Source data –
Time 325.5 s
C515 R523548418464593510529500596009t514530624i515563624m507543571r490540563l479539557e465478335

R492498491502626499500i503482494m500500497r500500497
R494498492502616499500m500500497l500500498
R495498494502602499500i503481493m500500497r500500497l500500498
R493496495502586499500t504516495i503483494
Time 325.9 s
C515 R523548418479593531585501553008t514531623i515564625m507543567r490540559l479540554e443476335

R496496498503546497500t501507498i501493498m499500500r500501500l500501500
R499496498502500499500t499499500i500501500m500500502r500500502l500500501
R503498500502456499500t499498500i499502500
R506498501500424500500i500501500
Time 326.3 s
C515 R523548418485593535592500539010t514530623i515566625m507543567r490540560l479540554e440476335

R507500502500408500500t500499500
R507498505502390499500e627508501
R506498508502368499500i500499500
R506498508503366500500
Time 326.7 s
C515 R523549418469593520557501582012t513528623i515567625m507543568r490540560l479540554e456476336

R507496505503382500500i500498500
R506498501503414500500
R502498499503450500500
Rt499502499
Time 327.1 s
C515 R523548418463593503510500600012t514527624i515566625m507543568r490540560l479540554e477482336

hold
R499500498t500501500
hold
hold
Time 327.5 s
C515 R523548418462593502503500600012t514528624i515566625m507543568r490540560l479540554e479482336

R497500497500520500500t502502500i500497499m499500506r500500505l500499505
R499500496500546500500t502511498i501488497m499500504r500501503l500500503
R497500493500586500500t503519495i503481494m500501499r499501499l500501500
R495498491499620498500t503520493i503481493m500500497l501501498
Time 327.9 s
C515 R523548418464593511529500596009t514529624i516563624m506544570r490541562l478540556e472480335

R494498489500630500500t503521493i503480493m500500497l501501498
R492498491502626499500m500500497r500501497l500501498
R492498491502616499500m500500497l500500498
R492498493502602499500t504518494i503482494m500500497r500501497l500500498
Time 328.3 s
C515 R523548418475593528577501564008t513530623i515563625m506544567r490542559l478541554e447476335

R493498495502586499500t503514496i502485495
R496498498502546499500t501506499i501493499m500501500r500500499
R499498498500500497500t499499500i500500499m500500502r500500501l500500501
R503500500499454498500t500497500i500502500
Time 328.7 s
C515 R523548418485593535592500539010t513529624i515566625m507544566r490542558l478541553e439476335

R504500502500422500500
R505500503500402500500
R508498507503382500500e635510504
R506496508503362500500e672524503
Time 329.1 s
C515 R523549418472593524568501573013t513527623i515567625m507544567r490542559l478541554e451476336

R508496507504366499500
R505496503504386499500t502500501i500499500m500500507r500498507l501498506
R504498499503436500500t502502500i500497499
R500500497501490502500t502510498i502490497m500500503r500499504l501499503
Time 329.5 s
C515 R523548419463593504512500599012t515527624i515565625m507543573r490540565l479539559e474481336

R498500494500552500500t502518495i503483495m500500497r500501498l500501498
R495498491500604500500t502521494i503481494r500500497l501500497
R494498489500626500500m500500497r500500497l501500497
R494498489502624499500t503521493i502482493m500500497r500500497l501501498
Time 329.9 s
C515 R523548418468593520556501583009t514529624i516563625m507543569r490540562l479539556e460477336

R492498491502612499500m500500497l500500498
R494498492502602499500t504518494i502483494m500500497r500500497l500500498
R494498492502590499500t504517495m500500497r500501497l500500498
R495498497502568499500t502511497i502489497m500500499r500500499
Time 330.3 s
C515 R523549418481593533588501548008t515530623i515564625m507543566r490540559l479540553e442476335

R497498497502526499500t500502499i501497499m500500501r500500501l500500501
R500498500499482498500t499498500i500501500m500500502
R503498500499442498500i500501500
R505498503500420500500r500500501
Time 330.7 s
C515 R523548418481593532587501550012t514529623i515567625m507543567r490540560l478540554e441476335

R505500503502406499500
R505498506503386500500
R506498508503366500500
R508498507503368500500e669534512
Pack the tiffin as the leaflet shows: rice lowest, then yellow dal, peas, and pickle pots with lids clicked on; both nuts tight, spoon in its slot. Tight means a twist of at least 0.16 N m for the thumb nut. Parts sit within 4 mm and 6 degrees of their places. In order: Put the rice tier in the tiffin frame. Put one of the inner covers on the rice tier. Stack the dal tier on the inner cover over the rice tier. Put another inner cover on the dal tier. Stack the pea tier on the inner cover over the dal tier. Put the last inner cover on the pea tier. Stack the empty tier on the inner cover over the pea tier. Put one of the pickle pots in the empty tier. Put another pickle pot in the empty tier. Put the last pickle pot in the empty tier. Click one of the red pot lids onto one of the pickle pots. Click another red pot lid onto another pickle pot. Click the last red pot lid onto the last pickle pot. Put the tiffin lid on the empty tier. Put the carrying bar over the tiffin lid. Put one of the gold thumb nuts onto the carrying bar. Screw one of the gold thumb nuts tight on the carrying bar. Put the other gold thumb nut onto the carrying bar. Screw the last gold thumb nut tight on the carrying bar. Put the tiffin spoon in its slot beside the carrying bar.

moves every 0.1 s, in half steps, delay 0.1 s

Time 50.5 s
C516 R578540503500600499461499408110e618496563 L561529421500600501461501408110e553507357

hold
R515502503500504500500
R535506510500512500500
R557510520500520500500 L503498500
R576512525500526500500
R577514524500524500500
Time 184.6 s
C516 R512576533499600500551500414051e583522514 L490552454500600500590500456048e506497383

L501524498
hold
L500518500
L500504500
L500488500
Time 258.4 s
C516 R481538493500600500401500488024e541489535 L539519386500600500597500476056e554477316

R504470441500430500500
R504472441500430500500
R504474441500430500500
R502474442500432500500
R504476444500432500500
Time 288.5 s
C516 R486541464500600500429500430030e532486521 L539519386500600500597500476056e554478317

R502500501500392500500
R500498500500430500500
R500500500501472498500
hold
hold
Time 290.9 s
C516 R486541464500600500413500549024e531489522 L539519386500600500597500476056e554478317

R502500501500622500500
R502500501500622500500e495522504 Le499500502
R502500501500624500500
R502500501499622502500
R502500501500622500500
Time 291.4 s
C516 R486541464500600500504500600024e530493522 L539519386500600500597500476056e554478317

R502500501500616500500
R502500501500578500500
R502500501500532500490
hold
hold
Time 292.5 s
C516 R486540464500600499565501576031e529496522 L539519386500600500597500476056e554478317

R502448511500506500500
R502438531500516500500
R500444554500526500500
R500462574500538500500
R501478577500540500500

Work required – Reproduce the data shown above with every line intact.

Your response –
Time 325.5 s
C515 R523548418464593510529500596009t514530624i515563624m507543571r490540563l479539557e465478335

R492498491502626499500i503482494m500500497r500500497
R494498492502616499500m500500497l500500498
R495498494502602499500i503481493m500500497r500500497l500500498
R493496495502586499500t504516495i503483494
Time 325.9 s
C515 R523548418479593531585501553008t514531623i515564625m507543567r490540559l479540554e443476335

R496496498503546497500t501507498i501493498m499500500r500501500l500501500
R499496498502500499500t499499500i500501500m500500502r500500502l500500501
R503498500502456499500t499498500i499502500
R506498501500424500500i500501500
Time 326.3 s
C515 R523548418485593535592500539010t514530623i515566625m507543567r490540560l479540554e440476335

R507500502500408500500t500499500
R507498505502390499500e627508501
R506498508502368499500i500499500
R506498508503366500500
Time 326.7 s
C515 R523549418469593520557501582012t513528623i515567625m507543568r490540560l479540554e456476336

R507496505503382500500i500498500
R506498501503414500500
R502498499503450500500
Rt499502499
Time 327.1 s
C515 R523548418463593503510500600012t514527624i515566625m507543568r490540560l479540554e477482336

hold
R499500498t500501500
hold
hold
Time 327.5 s
C515 R523548418462593502503500600012t514528624i515566625m507543568r490540560l479540554e479482336

R497500497500520500500t502502500i500497499m499500506r500500505l500499505
R499500496500546500500t502511498i501488497m499500504r500501503l500500503
R497500493500586500500t503519495i503481494m500501499r499501499l500501500
R495498491499620498500t503520493i503481493m500500497l501501498
Time 327.9 s
C515 R523548418464593511529500596009t514529624i516563624m506544570r490541562l478540556e472480335

R494498489500630500500t503521493i503480493m500500497l501501498
R492498491502626499500m500500497r500501497l500501498
R492498491502616499500m500500497l500500498
R492498493502602499500t504518494i503482494m500500497r500501497l500500498
Time 328.3 s
C515 R523548418475593528577501564008t513530623i515563625m506544567r490542559l478541554e447476335

R493498495502586499500t503514496i502485495
R496498498502546499500t501506499i501493499m500501500r500500499
R499498498500500497500t499499500i500500499m500500502r500500501l500500501
R503500500499454498500t500497500i500502500
Time 328.7 s
C515 R523548418485593535592500539010t513529624i515566625m507544566r490542558l478541553e439476335

R504500502500422500500
R505500503500402500500
R508498507503382500500e635510504
R506496508503362500500e672524503
Time 329.1 s
C515 R523549418472593524568501573013t513527623i515567625m507544567r490542559l478541554e451476336

R508496507504366499500
R505496503504386499500t502500501i500499500m500500507r500498507l501498506
R504498499503436500500t502502500i500497499
R500500497501490502500t502510498i502490497m500500503r500499504l501499503
Time 329.5 s
C515 R523548419463593504512500599012t515527624i515565625m507543573r490540565l479539559e474481336

R498500494500552500500t502518495i503483495m500500497r500501498l500501498
R495498491500604500500t502521494i503481494r500500497l501500497
R494498489500626500500m500500497r500500497l501500497
R494498489502624499500t503521493i502482493m500500497r500500497l501501498
Time 329.9 s
C515 R523548418468593520556501583009t514529624i516563625m507543569r490540562l479539556e460477336

R492498491502612499500m500500497l500500498
R494498492502602499500t504518494i502483494m500500497r500500497l500500498
R494498492502590499500t504517495m500500497r500501497l500500498
R495498497502568499500t502511497i502489497m500500499r500500499
Time 330.3 s
C515 R523549418481593533588501548008t515530623i515564625m507543566r490540559l479540553e442476335

R497498497502526499500t500502499i501497499m500500501r500500501l500500501
R500498500499482498500t499498500i500501500m500500502
R503498500499442498500i500501500
R505498503500420500500r500500501
Time 330.7 s
C515 R523548418481593532587501550012t514529623i515567625m507543567r490540560l478540554e441476335

R505500503502406499500
R505498506503386500500
R506498508503366500500
R508498507503368500500e669534512
Pack the tiffin as the leaflet shows: rice lowest, then yellow dal, peas, and pickle pots with lids clicked on; both nuts tight, spoon in its slot. Tight means a twist of at least 0.16 N m for the thumb nut. Parts sit within 4 mm and 6 degrees of their places. In order: Put the rice tier in the tiffin frame. Put one of the inner covers on the rice tier. Stack the dal tier on the inner cover over the rice tier. Put another inner cover on the dal tier. Stack the pea tier on the inner cover over the dal tier. Put the last inner cover on the pea tier. Stack the empty tier on the inner cover over the pea tier. Put one of the pickle pots in the empty tier. Put another pickle pot in the empty tier. Put the last pickle pot in the empty tier. Click one of the red pot lids onto one of the pickle pots. Click another red pot lid onto another pickle pot. Click the last red pot lid onto the last pickle pot. Put the tiffin lid on the empty tier. Put the carrying bar over the tiffin lid. Put one of the gold thumb nuts onto the carrying bar. Screw one of the gold thumb nuts tight on the carrying bar. Put the other gold thumb nut onto the carrying bar. Screw the last gold thumb nut tight on the carrying bar. Put the tiffin spoon in its slot beside the carrying bar.

moves every 0.1 s, in half steps, delay 0.1 s

Time 50.5 s
C516 R578540503500600499461499408110e618496563 L561529421500600501461501408110e553507357

hold
R515502503500504500500
R535506510500512500500
R557510520500520500500 L503498500
R576512525500526500500
R577514524500524500500
Time 184.6 s
C516 R512576533499600500551500414051e583522514 L490552454500600500590500456048e506497383

L501524498
hold
L500518500
L500504500
L500488500
Time 258.4 s
C516 R481538493500600500401500488024e541489535 L539519386500600500597500476056e554477316

R504470441500430500500
R504472441500430500500
R504474441500430500500
R502474442500432500500
R504476444500432500500
Time 288.5 s
C516 R486541464500600500429500430030e532486521 L539519386500600500597500476056e554478317

R502500501500392500500
R500498500500430500500
R500500500501472498500
hold
hold
Time 290.9 s
C516 R486541464500600500413500549024e531489522 L539519386500600500597500476056e554478317

R502500501500622500500
R502500501500622500500e495522504 Le499500502
R502500501500624500500
R502500501499622502500
R502500501500622500500
Time 291.4 s
C516 R486541464500600500504500600024e530493522 L539519386500600500597500476056e554478317

R502500501500616500500
R502500501500578500500
R502500501500532500490
hold
hold
Time 292.5 s
C516 R486540464500600499565501576031e529496522 L539519386500600500597500476056e554478317

R502448511500506500500
R502438531500516500500
R500444554500526500500
R500462574500538500500
R501478577500540500500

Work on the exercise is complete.